Cheng-Hopkins said she often has to think “like a venture capitalist” when deciding how to allocate her office’s limited budget across so many countries in dire straits.

“You have to decide where to invest your money in the places most likely to produce peace,” she said.

Throughout the talk, Cheng-Hopkins emphasized that peacebuilding and political stability are the most important preconditions for economic development. Countries with negligible or no violence saw a major decline in poverty from 1981 to 2005, she said, while poverty levels have remained constant in conflict-affected countries.

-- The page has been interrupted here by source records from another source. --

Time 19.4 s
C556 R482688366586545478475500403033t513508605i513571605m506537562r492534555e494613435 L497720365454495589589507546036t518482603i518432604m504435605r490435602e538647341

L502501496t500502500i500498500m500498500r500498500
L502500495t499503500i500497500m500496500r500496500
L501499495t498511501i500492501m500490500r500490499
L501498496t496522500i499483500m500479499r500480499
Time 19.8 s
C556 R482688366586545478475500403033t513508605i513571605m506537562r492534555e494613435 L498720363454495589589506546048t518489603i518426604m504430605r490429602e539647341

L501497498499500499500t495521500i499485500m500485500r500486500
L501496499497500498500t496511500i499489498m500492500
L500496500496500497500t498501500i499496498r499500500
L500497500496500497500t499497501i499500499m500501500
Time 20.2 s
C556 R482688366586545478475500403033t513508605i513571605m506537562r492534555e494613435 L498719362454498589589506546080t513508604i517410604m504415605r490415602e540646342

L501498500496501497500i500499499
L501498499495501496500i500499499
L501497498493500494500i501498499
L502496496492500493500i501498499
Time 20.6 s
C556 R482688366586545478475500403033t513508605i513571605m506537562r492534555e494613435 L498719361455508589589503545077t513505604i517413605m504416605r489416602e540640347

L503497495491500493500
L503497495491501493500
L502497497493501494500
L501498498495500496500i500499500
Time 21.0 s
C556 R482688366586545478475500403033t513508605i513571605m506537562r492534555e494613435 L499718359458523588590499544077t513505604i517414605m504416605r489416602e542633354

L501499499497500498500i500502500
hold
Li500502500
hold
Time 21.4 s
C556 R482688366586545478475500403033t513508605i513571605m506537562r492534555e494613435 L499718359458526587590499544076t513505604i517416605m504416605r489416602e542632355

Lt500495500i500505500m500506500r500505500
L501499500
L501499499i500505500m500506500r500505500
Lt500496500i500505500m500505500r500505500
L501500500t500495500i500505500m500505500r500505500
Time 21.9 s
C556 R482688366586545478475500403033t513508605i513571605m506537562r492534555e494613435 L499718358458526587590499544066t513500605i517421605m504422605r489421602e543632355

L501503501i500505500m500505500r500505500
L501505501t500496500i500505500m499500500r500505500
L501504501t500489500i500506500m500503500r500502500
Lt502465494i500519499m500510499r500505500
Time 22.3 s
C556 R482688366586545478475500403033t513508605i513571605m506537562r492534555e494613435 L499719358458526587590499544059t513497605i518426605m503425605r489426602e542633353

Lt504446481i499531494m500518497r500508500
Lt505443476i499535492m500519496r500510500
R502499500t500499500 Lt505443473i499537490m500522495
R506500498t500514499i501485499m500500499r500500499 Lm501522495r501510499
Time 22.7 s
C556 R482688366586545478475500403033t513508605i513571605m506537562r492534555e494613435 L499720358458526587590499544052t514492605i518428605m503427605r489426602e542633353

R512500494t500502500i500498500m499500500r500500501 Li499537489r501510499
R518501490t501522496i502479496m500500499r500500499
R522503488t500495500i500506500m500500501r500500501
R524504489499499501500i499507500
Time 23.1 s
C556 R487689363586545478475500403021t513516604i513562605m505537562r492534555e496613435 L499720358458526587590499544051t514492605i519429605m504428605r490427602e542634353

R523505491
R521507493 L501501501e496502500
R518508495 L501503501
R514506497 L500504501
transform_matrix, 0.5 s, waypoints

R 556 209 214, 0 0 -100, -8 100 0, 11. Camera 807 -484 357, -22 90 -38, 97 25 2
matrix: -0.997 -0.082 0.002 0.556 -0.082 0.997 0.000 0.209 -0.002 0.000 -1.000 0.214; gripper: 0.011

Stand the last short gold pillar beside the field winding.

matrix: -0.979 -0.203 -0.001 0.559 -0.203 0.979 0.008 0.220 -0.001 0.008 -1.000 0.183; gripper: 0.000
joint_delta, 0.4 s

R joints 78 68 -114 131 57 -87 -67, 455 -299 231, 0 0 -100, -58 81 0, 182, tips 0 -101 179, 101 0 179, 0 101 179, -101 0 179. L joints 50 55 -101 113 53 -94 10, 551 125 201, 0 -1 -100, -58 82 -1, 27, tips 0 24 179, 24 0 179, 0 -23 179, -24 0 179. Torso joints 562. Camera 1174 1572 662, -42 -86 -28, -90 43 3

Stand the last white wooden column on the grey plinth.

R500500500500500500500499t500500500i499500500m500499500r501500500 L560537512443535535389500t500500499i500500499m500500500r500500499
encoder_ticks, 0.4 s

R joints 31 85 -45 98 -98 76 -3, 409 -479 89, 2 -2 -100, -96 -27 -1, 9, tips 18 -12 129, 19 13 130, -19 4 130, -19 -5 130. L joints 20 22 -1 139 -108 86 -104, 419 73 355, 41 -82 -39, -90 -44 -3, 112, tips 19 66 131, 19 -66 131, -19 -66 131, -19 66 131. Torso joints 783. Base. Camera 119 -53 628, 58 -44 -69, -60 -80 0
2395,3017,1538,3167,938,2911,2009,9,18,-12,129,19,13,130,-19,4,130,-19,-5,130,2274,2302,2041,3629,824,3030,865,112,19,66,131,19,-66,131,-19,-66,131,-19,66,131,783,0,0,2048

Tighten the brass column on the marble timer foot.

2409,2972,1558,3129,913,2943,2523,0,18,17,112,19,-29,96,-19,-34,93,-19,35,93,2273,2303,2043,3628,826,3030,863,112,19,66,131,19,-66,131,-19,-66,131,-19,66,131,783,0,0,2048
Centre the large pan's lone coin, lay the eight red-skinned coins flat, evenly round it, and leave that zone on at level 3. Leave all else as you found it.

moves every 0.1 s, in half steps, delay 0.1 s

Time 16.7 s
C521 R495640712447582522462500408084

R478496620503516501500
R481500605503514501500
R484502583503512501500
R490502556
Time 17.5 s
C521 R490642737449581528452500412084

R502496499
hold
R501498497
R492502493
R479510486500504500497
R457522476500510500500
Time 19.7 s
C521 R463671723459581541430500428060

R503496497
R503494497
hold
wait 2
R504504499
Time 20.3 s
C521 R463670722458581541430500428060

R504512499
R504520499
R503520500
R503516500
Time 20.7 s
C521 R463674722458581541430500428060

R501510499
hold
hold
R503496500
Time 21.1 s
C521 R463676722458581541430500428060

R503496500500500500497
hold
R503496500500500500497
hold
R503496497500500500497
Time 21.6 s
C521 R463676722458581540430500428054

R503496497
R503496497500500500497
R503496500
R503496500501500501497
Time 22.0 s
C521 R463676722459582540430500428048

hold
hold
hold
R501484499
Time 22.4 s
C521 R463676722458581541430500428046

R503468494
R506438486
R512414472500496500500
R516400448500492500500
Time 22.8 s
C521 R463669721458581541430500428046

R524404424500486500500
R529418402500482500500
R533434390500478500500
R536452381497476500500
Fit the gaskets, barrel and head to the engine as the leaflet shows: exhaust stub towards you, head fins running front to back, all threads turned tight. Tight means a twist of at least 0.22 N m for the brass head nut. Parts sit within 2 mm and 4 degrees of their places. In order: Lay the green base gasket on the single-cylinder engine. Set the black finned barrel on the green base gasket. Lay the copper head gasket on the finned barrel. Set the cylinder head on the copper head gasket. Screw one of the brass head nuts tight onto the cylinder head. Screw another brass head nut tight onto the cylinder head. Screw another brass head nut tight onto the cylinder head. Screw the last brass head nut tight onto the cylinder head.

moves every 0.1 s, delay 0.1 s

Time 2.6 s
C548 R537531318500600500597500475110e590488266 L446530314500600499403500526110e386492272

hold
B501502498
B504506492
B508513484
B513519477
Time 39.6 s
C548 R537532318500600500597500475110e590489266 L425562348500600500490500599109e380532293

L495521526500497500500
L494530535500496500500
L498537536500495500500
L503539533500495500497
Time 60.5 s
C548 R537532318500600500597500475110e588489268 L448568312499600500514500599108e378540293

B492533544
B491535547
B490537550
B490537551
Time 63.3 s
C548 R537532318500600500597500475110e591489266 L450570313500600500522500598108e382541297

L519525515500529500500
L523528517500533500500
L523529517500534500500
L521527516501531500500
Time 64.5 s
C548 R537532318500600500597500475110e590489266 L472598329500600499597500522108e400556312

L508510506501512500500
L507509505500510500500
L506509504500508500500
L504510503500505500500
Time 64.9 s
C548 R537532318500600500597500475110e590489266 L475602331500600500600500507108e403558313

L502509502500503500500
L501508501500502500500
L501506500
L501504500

Cheng-Hopkins also advocated for more women to be involved in peace building and development.

“Women are almost innate peace builders,” she said. “They are natural peace mediators. They want their children to go to school, they want to live in their villages in peace.”

Students said they enjoyed her talk, describing it as inspirational and uplifting.

“It was great to see a female perspective on development, and how influential women can be in developing and rebuilding war-torn countries,” Julia Levinson ’15 said.

Danielle Ellison ’15 said that although Cheng-Hopkins was “focusing on the positive side” of development, it was “uplifting to hear of the active role women are playing in some parts of Africa.”

Forbes Magazine named Cheng-Hopkins one of the ‘10 Most Powerful Women at the UN’ in 2011.